The final thing I want to talk about today is how IntermediateSerializer handles the Content Pipeline ExternalReference type. This test class:
class TestClass
{
public ExternalReference<Texture2D> Texture = new ExternalReference<Texture2D>("grass.tga");
public ExternalReference<Effect> Shader = new ExternalReference<Effect>("foliage.fx");
}
Produces this XML:
<?xml version="1.0" encoding="utf-8"?>
<XnaContent>
<Asset Type="TestClass">
<Texture>
<Reference>#External1</Reference>
</Texture>
<Shader>
<Reference>#External2</Reference>
</Shader>
</Asset>
<ExternalReferences>
<ExternalReference ID="#External1" TargetType="Microsoft.Xna.Framework.Graphics.Texture2D">grass.tga</ExternalReference>
<ExternalReference ID="#External2" TargetType="Microsoft.Xna.Framework.Graphics.Effect">foliage.fx</ExternalReference>
</ExternalReferences>
</XnaContent>
Similar to shared resources, the ExternalReference data has been gathered up into a special <ExternalReferences>
element at the end of the file, outside the regular <Asset>
data. Each reference is identified by a unique ID string, which is generated by the serializer when it writes XML, but can be anything you like if you are writing the XML by hand.
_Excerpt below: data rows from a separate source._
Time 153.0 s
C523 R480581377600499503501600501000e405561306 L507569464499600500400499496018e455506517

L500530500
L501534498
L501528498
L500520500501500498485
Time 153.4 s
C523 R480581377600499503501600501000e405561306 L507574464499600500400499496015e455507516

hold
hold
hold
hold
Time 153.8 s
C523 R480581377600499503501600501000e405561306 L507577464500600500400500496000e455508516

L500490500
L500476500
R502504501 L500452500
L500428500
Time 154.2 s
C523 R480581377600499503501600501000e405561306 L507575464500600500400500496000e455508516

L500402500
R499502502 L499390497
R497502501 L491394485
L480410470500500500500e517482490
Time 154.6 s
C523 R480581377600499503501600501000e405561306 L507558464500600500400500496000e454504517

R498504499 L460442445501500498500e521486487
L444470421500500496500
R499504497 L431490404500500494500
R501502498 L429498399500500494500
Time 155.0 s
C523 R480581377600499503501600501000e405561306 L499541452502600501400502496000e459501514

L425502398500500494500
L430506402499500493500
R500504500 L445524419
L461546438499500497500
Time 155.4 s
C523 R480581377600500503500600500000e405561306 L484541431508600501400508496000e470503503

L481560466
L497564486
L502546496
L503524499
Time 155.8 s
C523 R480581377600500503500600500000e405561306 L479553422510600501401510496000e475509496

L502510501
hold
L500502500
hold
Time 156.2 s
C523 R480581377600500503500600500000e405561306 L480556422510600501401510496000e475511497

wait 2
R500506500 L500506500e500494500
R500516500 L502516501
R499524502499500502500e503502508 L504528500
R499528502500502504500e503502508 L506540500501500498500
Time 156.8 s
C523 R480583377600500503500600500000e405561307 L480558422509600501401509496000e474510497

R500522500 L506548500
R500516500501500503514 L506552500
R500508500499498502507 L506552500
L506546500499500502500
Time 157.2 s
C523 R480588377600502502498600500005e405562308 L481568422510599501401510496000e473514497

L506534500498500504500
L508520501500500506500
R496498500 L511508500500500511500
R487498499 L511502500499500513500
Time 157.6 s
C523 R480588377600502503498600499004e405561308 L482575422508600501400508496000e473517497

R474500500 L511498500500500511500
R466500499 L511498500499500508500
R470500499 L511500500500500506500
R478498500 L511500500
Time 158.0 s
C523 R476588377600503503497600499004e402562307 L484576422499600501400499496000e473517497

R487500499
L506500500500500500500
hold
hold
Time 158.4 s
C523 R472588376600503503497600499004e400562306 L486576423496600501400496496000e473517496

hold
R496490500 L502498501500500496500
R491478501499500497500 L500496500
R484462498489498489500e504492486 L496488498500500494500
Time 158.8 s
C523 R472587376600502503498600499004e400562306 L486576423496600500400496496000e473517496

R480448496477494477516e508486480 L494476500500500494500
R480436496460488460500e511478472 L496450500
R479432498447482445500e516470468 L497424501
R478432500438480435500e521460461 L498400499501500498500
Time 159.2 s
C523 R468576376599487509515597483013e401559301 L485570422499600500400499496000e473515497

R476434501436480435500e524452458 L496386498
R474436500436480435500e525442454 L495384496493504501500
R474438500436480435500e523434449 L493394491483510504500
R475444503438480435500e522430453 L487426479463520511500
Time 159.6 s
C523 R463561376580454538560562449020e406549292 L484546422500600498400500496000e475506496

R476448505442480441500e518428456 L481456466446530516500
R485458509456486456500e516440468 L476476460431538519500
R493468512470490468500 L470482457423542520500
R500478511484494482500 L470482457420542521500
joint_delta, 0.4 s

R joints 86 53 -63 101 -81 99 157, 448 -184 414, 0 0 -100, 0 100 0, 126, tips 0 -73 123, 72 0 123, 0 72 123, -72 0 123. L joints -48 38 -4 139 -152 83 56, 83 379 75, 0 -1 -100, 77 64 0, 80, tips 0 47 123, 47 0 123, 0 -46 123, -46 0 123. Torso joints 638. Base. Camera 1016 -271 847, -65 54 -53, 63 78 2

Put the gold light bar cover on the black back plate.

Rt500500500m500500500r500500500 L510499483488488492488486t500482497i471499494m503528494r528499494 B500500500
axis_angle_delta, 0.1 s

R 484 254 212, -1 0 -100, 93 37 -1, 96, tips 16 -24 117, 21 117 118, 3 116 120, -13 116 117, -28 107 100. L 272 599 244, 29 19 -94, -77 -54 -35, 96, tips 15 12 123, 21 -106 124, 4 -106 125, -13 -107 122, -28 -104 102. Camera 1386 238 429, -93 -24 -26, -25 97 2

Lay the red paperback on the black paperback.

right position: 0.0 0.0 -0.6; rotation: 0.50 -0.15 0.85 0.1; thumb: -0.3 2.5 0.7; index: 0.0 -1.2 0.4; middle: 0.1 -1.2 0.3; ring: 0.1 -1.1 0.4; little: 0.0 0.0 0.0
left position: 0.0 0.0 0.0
There are two reasons for this seemingly crazy encoding:
Firstly, IntermediateSerializer applies special logic to the filenames used by ExternalReference objects. In memory, ExternalReference always stores filenames in absolute format. This keeps things nice and simple, avoiding the confusion that can occur with relative filenames if you lose track of what root directory they are supposed to be relative to. But on disk, filenames are stored relative to the XML file which contains them. This allows you to move an entire content directory, containing many files which reference each other, to a different location, and still have the references resolve correctly. IntermediateSerializer handles the translation between absolute and relative formats during the Serialize and Deserialize operations. This is the purpose of the third parameter to the Serialize method, which tells it what directory references should be relative to. If you don’t specify that, the output XML will contain absolute filenames.
Secondly, gathering the ExternalReference data together at the end of the file makes it easy for other tools to mine this information. Even without knowing anything about what a “TestClass” is, I could write a program that scanned the above XML, skipped over the entire <Asset>
tag, and extracted the target type and filename of the two references. This could be useful for things like dependency analysis or source control management. For instance it would be trivial to write a tool that scanned the obj directory after a build and answered questions like “which models are using texture X?”. We’ve never actually written such a tool, but who knows? It seemed like a good idea to make this data easily available in case we someday needed it.